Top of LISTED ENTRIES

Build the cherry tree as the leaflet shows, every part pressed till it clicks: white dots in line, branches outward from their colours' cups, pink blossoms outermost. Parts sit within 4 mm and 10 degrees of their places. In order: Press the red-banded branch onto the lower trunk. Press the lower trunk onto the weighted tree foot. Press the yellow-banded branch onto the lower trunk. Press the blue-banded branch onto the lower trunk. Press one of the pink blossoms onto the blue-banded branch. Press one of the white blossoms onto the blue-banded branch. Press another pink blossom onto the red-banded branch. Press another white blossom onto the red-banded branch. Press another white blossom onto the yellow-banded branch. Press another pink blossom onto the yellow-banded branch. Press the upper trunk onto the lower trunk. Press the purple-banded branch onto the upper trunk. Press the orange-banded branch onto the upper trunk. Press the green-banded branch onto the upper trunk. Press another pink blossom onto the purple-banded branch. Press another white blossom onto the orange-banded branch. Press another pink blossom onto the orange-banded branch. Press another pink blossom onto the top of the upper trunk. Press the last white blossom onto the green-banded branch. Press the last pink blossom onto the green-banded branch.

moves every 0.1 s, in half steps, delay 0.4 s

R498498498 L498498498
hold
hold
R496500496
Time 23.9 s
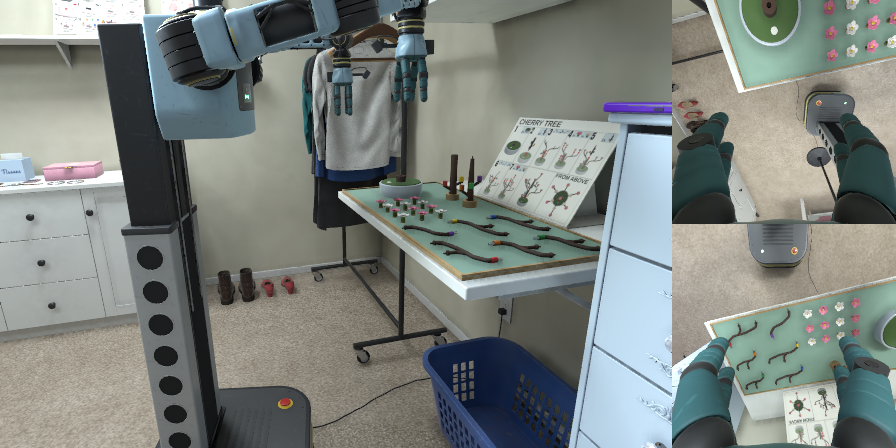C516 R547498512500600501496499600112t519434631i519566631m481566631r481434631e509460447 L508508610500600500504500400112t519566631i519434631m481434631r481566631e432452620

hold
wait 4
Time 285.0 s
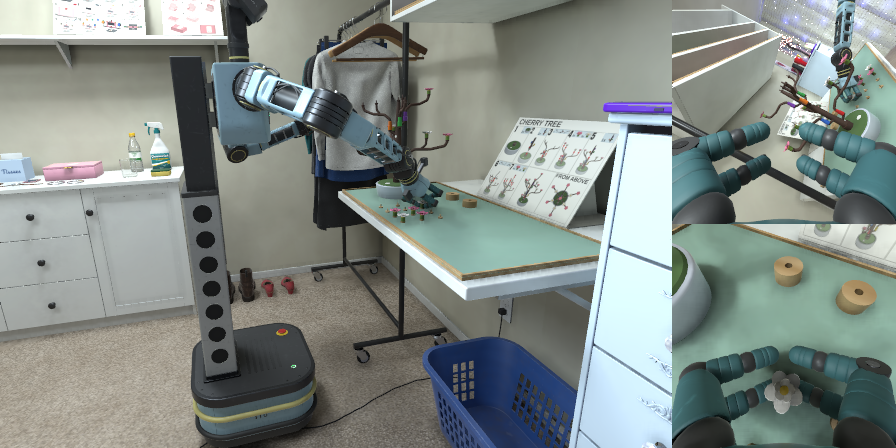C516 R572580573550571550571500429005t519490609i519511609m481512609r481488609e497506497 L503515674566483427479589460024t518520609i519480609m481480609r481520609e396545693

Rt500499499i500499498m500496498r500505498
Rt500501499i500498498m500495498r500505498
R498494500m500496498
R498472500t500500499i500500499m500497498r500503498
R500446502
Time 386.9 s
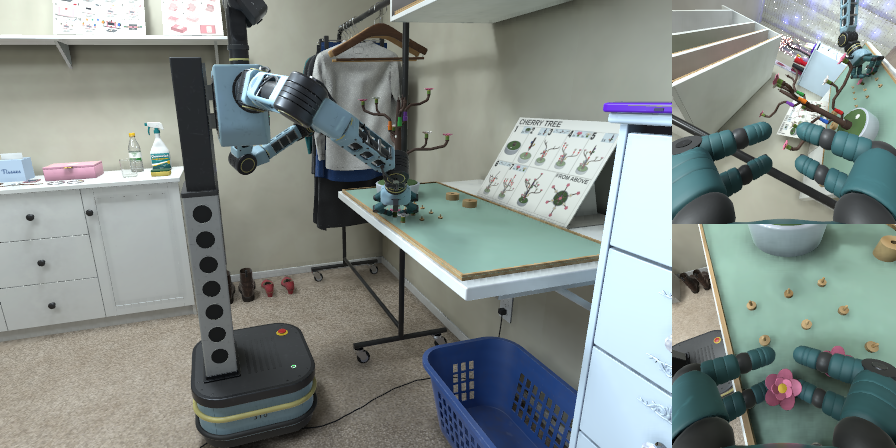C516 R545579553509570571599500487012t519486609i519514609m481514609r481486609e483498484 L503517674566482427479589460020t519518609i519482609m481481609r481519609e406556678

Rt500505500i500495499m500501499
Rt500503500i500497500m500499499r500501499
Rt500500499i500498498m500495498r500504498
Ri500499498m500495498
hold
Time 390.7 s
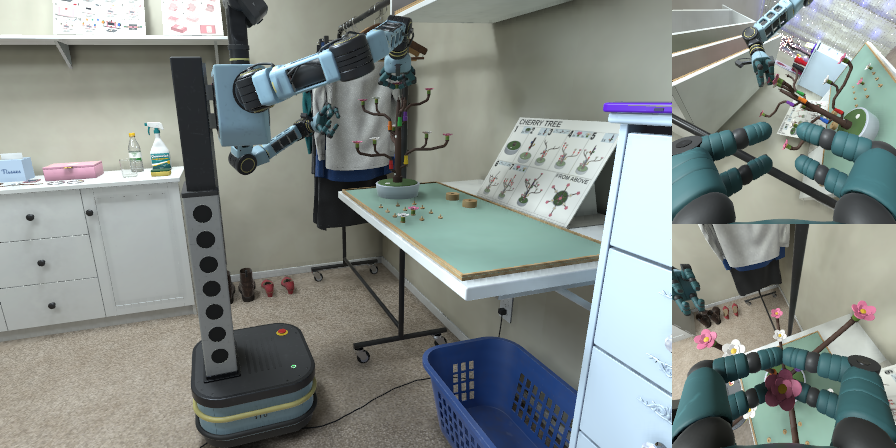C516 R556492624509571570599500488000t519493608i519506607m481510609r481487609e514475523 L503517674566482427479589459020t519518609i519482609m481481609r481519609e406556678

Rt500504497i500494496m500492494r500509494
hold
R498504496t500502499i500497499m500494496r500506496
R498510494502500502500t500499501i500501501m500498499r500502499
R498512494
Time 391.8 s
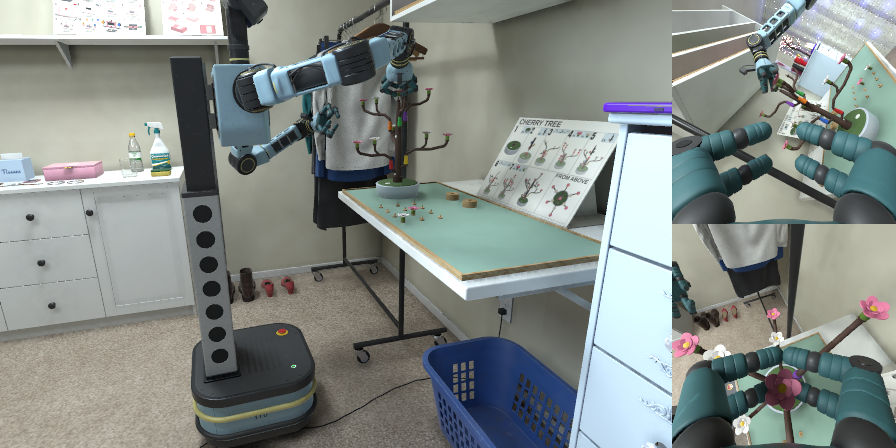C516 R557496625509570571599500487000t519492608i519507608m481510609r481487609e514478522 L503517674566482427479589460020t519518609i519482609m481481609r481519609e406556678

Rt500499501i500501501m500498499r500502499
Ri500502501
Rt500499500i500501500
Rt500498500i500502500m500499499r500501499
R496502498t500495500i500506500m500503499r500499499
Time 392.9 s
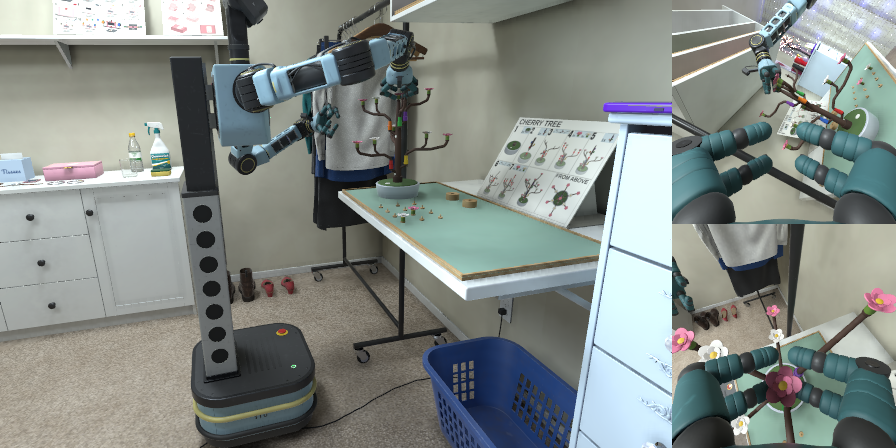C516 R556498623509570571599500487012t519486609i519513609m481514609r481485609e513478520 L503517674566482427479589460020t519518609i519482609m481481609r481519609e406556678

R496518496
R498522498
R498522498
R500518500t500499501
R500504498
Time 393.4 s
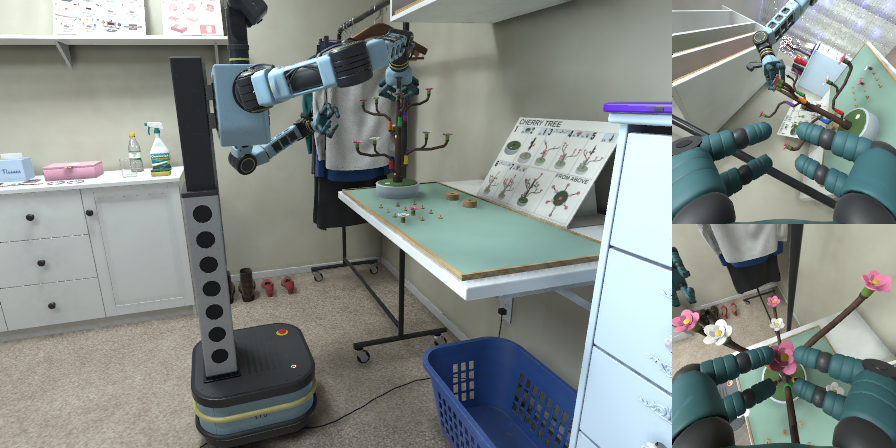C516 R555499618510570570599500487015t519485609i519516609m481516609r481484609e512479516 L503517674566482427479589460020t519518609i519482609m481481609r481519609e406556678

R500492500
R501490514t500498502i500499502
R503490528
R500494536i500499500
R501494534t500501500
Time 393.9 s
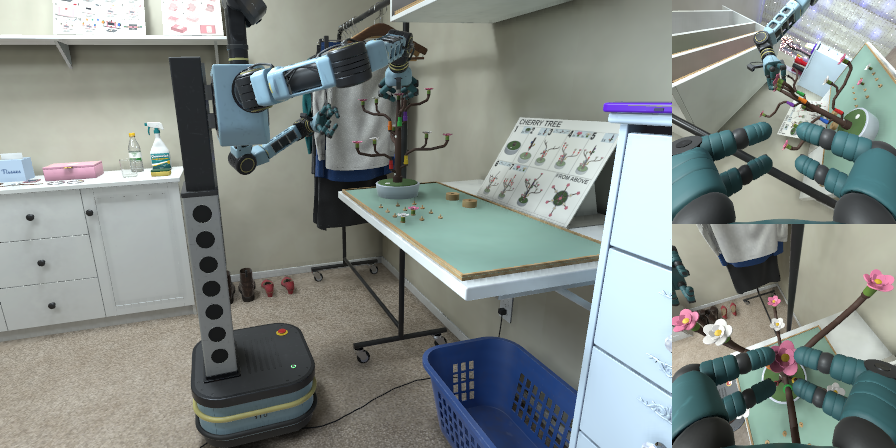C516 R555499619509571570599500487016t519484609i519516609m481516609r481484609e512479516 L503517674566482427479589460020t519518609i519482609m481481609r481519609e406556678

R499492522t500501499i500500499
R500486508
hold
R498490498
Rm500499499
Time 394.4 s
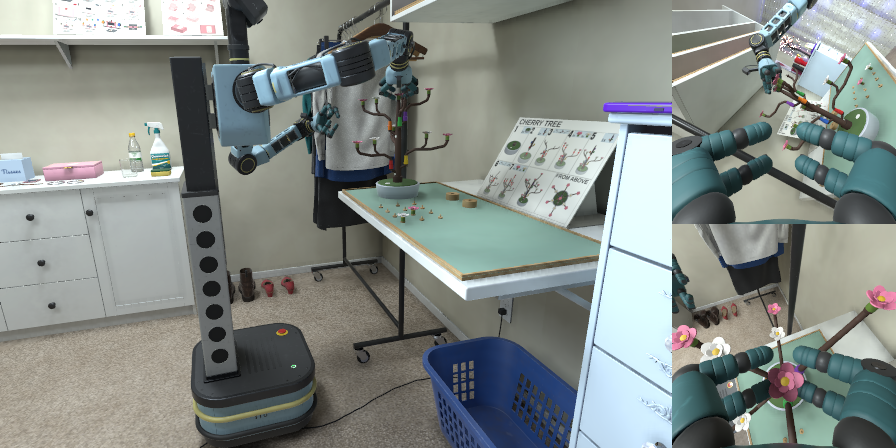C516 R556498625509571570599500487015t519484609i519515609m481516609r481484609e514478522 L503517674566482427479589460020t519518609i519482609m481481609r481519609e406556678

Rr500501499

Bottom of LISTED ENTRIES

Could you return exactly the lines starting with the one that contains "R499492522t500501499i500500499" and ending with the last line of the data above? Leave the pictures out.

R499492522t500501499i500500499
R500486508
hold
R498490498
Rm500499499
Time 394.4 s
C516 R556498625509571570599500487015t519484609i519515609m481516609r481484609e514478522 L503517674566482427479589460020t519518609i519482609m481481609r481519609e406556678

Rr500501499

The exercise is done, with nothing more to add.